Ejecute un ejecutable en todos los archivos de una carpeta (con subcarpetas)

Tengo un ejecutable test que toma un .txt file as input, for example, we can run in a terminal ./test input.txt > result.txt

I have also a folder folder which contains subfolders and .txt archivos.

I would like to write a bash to do the following task: go through all the .txt dentro folder, run the executable on it, and put the result in a separated file.

Por ejemplo, para folder\subfolder1\01-input.txt, I would like to put the result in a file named subfolder1_01-input.txt (the result is not necessarily named like this, the names are just used to differentiate the results and allow me to trace back to the corresponding input file).
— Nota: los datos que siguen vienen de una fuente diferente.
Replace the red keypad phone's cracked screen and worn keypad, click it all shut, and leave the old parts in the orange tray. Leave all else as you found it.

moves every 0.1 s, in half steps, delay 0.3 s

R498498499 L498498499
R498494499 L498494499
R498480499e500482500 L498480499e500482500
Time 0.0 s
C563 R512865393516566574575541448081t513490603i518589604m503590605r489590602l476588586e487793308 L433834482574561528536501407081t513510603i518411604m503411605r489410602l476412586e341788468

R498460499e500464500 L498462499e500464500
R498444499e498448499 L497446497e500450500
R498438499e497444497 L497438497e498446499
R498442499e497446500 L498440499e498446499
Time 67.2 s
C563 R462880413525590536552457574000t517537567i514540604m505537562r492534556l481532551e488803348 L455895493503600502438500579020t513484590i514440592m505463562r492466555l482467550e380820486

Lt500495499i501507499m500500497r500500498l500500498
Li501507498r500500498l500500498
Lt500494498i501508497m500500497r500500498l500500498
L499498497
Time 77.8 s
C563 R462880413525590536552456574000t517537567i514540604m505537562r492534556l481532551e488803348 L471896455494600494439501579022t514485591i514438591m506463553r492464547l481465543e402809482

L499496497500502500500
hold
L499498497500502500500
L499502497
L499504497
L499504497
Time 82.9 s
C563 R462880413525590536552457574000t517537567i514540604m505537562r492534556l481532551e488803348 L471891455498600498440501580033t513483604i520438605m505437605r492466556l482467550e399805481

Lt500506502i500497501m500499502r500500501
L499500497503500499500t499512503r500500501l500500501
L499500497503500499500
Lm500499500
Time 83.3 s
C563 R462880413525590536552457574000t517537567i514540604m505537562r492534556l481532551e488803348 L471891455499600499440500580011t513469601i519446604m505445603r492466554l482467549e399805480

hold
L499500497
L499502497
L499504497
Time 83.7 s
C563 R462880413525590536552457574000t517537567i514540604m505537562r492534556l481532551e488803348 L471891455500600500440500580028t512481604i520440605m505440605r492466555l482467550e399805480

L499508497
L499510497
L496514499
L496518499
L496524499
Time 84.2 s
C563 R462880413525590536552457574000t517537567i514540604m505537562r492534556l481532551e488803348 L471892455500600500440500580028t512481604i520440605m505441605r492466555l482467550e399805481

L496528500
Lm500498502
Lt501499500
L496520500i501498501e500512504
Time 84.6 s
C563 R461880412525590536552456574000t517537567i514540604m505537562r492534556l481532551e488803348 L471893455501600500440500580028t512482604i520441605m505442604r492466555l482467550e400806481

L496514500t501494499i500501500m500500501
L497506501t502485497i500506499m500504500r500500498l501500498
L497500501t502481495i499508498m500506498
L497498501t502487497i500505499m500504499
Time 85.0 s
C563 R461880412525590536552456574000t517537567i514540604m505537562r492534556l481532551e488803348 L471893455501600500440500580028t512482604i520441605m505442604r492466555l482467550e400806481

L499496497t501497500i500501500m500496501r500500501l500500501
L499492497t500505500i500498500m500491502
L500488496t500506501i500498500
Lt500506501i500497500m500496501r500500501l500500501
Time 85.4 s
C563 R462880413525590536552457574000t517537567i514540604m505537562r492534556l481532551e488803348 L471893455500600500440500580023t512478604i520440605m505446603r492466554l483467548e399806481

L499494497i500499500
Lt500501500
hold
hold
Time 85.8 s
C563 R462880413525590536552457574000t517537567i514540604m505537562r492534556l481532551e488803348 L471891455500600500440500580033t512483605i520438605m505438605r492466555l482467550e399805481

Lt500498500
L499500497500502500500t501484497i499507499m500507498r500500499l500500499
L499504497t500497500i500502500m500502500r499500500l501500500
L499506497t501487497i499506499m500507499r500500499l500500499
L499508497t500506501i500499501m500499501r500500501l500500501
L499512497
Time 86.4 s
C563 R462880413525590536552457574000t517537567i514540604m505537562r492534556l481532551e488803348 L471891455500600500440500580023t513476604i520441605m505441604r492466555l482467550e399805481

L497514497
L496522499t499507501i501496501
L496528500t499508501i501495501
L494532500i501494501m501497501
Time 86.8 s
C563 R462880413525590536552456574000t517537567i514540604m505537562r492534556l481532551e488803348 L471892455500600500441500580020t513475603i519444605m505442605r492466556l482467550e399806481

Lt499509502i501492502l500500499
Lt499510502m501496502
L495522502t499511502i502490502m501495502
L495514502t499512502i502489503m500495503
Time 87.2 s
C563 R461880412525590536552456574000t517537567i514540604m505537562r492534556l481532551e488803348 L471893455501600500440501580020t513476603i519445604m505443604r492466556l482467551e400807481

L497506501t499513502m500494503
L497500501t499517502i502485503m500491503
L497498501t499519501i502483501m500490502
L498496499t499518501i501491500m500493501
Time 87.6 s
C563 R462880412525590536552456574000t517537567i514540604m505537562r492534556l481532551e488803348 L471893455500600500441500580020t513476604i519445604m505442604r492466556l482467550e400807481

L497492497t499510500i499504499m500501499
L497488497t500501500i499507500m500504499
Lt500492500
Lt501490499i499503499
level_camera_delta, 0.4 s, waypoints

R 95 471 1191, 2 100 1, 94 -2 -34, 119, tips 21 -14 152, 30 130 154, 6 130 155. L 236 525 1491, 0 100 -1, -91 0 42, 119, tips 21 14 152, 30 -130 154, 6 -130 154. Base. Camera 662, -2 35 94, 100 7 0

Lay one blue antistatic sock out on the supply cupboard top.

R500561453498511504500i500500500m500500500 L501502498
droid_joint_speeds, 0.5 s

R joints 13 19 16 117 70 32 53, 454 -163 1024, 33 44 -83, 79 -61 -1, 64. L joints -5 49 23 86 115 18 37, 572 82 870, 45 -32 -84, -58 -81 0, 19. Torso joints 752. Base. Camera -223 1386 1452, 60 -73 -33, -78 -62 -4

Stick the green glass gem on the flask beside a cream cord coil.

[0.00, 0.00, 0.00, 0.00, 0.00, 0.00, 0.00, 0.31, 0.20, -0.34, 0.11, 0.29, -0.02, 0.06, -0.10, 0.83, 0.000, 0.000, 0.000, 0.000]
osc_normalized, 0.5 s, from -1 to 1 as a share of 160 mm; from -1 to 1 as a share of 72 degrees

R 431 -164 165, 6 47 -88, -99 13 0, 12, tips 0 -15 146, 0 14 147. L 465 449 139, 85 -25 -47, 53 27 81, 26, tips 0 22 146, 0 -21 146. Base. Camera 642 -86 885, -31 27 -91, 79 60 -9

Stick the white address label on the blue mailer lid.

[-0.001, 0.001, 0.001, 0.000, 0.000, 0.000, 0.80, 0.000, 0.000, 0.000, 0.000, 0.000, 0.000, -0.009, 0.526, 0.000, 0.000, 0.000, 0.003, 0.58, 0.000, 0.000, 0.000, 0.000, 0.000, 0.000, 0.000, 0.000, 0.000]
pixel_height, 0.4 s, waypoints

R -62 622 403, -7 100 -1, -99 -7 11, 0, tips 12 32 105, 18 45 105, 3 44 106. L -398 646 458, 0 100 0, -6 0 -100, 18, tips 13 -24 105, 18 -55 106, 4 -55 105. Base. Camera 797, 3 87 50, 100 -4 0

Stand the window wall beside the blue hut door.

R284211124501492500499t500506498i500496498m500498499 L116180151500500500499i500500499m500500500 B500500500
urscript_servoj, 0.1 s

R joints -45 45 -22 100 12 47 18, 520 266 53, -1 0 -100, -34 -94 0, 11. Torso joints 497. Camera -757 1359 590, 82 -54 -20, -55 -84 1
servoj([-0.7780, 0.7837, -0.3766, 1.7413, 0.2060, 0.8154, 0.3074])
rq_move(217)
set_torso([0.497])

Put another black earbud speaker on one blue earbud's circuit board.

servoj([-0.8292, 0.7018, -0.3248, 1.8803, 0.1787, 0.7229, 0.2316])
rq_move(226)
All the results can be put together in a big folder called results.

Does anyone know how to write this bash?

In the first place, to simplify the problem, we could assume that: there is only 1 level of subfolders in folder, y todo el .txt inputs are placed under a subfolder of folder.

preguntado el 27 de noviembre de 13 a las 01:11

What have you tried? You should read at least a beginner's tutorial or do some googling. This kind of question has been asked a million times -

2 Respuestas

for foldername in folder/*; do cd "$foldername"; for filename in *.txt; do ../../test "$filename" > output_"$filename"; done ; cd ../..; done

Note the output filename does not conform to your spec, this exercise is left to the reader ;-)

respondido 27 nov., 13:02

Mind the quoting: "$foldername", "$filename", output_"$filename" - Jo tan

find $topleveldir -type f -exec sh -c 'file="{}"; log="${file//\//_}".txt; log="${log/#.}" ; echo $file $log ; ./test $file > $log' \;

If in doubt put the redirect in a script wrapper and just do a raw -exec ie

find $toplevel -type f -exec testwithitsownrediect.sh {} \;

I am assuming bash AND gun find

respondido 27 nov., 13:02

-1: indeed! You should check your answers before submitting. -exec doesn't take a shell script, but execvp-like arguments... - Jo tan

@JoSo OTOH find is the right way to do this, possibly also with a -name \*.txt - Esteban P.